10.2.0+TCP on SAM4E Xplained

pbosscha wrote on Sunday, March 24, 2019:

Hi All,

Started with the Labs version for SAM4E Xplained (which works), then upgraded all possible files to 10.2.0.
This generates 2 warnings (GMAC_USES_TX_CALLBACK, STACK_MACROS) and 2 errors (usGenerateProtocolChecksum “too few parameters”, missing ulApplicationGetNextSequenceNumber) all of which I fixed.
The result is something that compiles, but does not seem to do anything beyond blinking an LED.
Did anyone get this working ? (How?)

heinbali01 wrote on Sunday, March 24, 2019:

Hi Peter, the Network Interfaces tend to receive less attention than they need. They’re always on the edge between the TCP/IP driver ( with generic code ) and the actual hardware. The drivers are part of the distribution, but they all borrow code from the chip manufacturers.

During the last 2 years, the FreeRTOS+TCP library has become safer: many security issues have been fixed.

One of the fixes required a check on the packet length of the data received. And so a parameter uxBufferLength was added to usGenerateProtocolChecksum() :

-uint16_t usGenerateProtocolChecksum( const uint8_t * const pucEthernetBuffer, BaseType_t xOutgoingPacket )
+uint16_t usGenerateProtocolChecksum( const uint8_t * const pucEthernetBuffer, size_t uxBufferLength, BaseType_t xOutgoingPacket )

About GMAC_USES_TX_CALLBACK : it is obligatory to define this macro as 1. The alternative has not been realised or tested.

A missing ulApplicationGetNextSequenceNumber: you could have googled that :slight_smile:
This function is supposed to be provided by the application builder. Again it has to do with security: it helps against TCP spoofing.
Every TCP connection starts with some randomly chosen Sequence Number, from both sides. This sequence number should be chosen as randomly ( unpredictable ) as possible. If not, a third party might break in and take over the TCP conversation.
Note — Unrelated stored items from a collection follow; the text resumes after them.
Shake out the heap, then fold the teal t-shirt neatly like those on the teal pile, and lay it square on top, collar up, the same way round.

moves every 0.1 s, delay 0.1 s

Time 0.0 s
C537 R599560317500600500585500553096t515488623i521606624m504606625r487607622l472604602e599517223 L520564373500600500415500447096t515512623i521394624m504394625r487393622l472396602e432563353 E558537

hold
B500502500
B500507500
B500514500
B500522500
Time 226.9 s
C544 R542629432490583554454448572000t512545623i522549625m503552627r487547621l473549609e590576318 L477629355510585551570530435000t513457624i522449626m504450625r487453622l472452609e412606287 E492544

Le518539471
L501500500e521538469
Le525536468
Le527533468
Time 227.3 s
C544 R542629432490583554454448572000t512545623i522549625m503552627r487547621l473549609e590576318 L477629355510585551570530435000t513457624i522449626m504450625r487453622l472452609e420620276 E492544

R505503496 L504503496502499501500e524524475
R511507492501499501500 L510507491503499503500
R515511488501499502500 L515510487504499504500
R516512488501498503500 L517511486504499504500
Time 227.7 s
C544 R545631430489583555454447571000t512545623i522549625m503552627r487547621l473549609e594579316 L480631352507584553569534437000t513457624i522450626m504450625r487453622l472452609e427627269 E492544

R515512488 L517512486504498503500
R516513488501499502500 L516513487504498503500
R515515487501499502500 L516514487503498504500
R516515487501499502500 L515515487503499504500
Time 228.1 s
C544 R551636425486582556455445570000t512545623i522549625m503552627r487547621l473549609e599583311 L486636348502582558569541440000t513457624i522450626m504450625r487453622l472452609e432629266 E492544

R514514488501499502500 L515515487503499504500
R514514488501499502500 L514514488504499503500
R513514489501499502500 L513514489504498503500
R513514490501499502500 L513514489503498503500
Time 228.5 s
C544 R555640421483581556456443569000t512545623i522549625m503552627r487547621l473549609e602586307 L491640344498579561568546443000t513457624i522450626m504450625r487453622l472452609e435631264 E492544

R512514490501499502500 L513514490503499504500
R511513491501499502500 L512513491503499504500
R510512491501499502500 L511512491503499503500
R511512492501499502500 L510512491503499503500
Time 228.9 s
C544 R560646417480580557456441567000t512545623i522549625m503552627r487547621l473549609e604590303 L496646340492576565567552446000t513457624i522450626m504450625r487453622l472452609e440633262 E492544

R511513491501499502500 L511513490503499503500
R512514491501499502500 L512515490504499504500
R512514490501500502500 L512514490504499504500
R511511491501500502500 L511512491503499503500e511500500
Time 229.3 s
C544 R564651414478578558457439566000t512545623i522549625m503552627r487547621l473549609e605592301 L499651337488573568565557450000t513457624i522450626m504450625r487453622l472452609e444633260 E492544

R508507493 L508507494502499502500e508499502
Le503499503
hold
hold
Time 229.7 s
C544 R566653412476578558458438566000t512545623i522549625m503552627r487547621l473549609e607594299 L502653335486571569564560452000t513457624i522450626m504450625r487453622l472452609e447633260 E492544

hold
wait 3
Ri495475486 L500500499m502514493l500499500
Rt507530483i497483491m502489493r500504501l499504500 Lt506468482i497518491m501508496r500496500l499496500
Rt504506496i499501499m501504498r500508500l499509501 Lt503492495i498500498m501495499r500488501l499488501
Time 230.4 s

Well, WikiPedia will explain this in a much smarter way.

Did anyone get this working ? (How?)

Of course, yes, I have many positive reports from people using the SAM4E port of FreeRTOS+TCP :slight_smile:

You are supposed to deliver and maintain a configuration file called FreeRTOSIPConfig.h, and also FreeRTOSConfig.h. In the latter you will find the static declarations of MAC address and IP-address.
I recommend to start without DHCP ( #define ipconfigUSE_DHCP 0 in FreeRTOSIPConfig.h ), and use a fixed IP-address.
Then try to ping your device. If ping does not work, start up a capture program like WireShark.

pbosscha wrote on Sunday, March 24, 2019:

It’s starting to work (PING/HTTP/FTP/CLI), was a little stupid about where to define GMAC_USES_TX_CALLBACK. Eventually put this in “instance/gmac.h” as this is common between Networkinterface.c and gmac.c, but if there’s a better place to put it then I’m open to suggestions.

w.r.t. the usGenerateProtocolChecksum() compile error, I fixed this by adding a length parameter to vGMACGenerateChecksum() , and using the ul_size parameter from gmac_dev_write(). (If that’s wrong, let me know). Strikes me that this should be fixed, should I raise a Ticket or is everything very fluid anyway at this stage ?

My status now is that I can do an FTP transfer precisely once OR an HTTP page precisely once, and after that the network seems to hang: no more responses to anything (PING/HTTP/FTP/CLI). It should be noted that I’m running without the onboard aditional SRAM as that’s how I want to run on my eventual target board, but then again the original demo works just fine in that mode.

pbosscha wrote on Sunday, March 24, 2019:

Issue seems to be happening for large files only, trying to transfer a 32K file with either FTP or HTTP hangs things up. Transferring a 5K file many times using FTP continues to work just fine.